She shook her head, "No, Gibby's a huggy bear. I love it when he's around," That was something about the Gibster that Freddy had come to terms with—his mystical and mystifying charm with some women—a lot of women when Fred did the math.
"No, it's Sam," Ashley said.
"Sam?" He knew exactly where this was going, but playing dumb felt really good at the moment, being smart hadn't done much for him this week. He was looking at headlights coming straight at him.
She smiled, "The Sam you mentioned not two seconds ago, the girl that 'cut her shape in my heart' that was how you described her when you talked about her on our second date."
Oh butter. Had he really done that? Those words? On their second date? His left eye throbbed, "Yeah, I probably have some things to work out on that topic."
"Fred, she goes everywhere with us, well, you bring her along."
He remembered telling Ashley about Sam early on, but he did not recall it being a recurring theme. He actually thought he had done a good job of portraying the whole thing as part of a closed room in a big house.
She sipped her white wine and he noted her hand was shaking as she said, "Fred, I'm aware when we go to the movies, when we eat at a restaurant, when we watch television, when we wake up, you aren't always with me. You are somewhere else having conversations in your head with someone who isn't me."
He didn't doubt it. Every date he'd had eventually got the Sam Slam. No woman was as feisty, as funny, as irritating or engaging. Sam pushed him, made him be…better? He remembered once looking for a parking place with Ashley. There was a dirt lot being prepped for construction. He heard Sam telling him to park there, they were going to be late if he kept circling for a legal slot ("man-up Fredly, I'm not missing the opening act because your skirt is wrinkled"). He parked on the dirt and Ashley kept telling him that they were going to be towed. He didn't cave, but he worried about it until they got back to the car. He wouldn't have stressed if he had been with Sam. Ashley fed his need to follow the rules. Sam was freedom. Sam wasn't a comfortable sweat shirt; she was an amusement park that was open all night—if you could afford the price of the tickets.
He, on the other hand, appeared to be the worst date on the west coast.
Ashley continued, "Last week you and I were on the balcony of your apartment looking up at the stars, it was so romantic but I looked over at you, and the look on your face, it broke my heart."
Little worms made of sharp glass wiggled inside his stomach. Had the demon so possessed him that he couldn't be with this smart, sexy lady?
"I don't know what you need to do, but we can't be a real couple, I can't compete with the girl in your head."
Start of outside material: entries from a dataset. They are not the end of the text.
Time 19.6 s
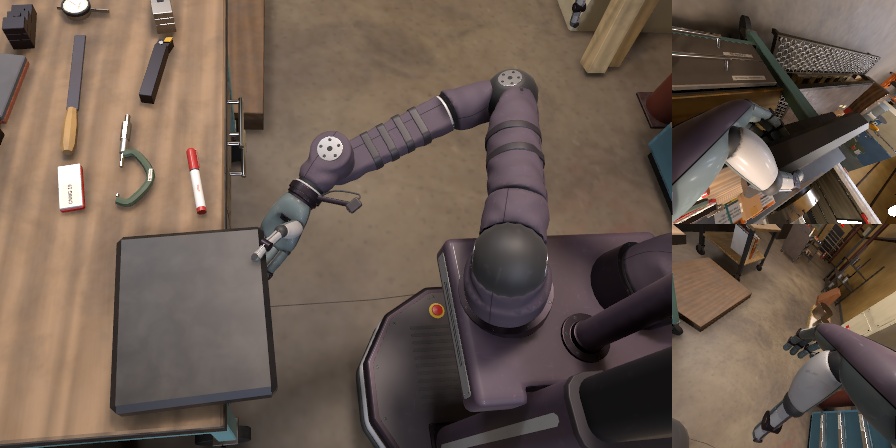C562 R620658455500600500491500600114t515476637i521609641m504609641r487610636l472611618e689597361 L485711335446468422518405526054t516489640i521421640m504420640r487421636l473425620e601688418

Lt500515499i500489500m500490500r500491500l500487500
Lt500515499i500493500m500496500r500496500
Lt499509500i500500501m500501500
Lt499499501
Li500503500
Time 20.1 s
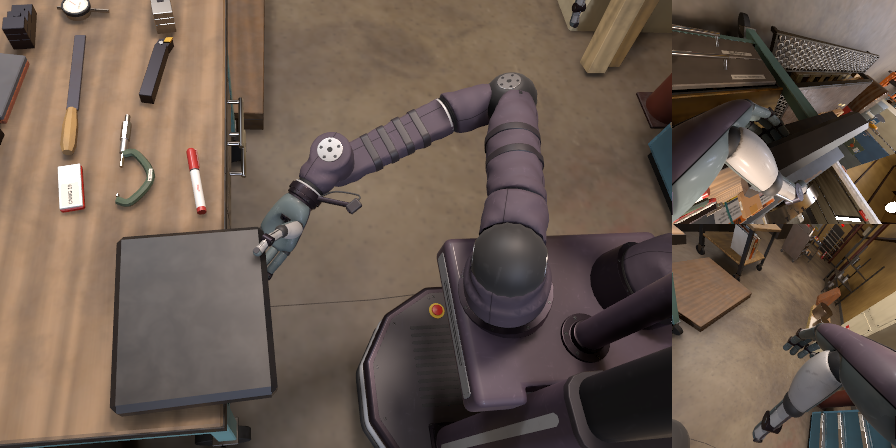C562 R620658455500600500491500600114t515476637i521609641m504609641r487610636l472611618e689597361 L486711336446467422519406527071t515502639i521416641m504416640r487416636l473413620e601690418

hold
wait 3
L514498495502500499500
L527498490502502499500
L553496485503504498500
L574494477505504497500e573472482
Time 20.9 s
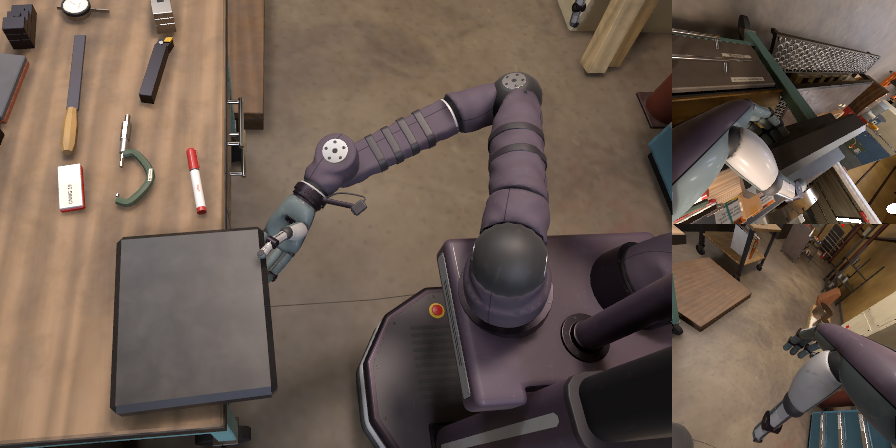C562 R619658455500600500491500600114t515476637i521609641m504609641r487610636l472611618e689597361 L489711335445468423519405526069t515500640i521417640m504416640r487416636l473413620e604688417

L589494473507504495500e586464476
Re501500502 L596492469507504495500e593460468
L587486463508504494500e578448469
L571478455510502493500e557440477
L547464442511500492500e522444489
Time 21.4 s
The girl in his head? He understood, but was lost at the same time. Was she real or just a creation, some crazy mutant evolved from memory and wishful thinking? If he spent the afternoon today with Sam would they have anything in common? Would they still play, and fight? And make-up? Which did he like more? The battle or, man, the making up with Sam was so sweet. Everything with Sam was sweet. Did he just remember some distorted looking glass thing? What about the weekend they celebrated Sam getting into college? That little bed and breakfast in a house that claimed to have ghosts. It was unseasonably cold and they got into some argument about it because Sam never packed with any sense of preparation. Then they made up, huddled under the covers drinking hot coffee and laughing at some late night infomercial for male enhancement.
He suddenly focused on Ashley sitting across from him, "Welcome back," she said, her eyes looking resigned to some proven, but unpleasant theory. "I'm going to go, now" she added, finishing her chardonnay, wetly licking her red, perfect lips. He wasn't scared watching her do that, just very sad.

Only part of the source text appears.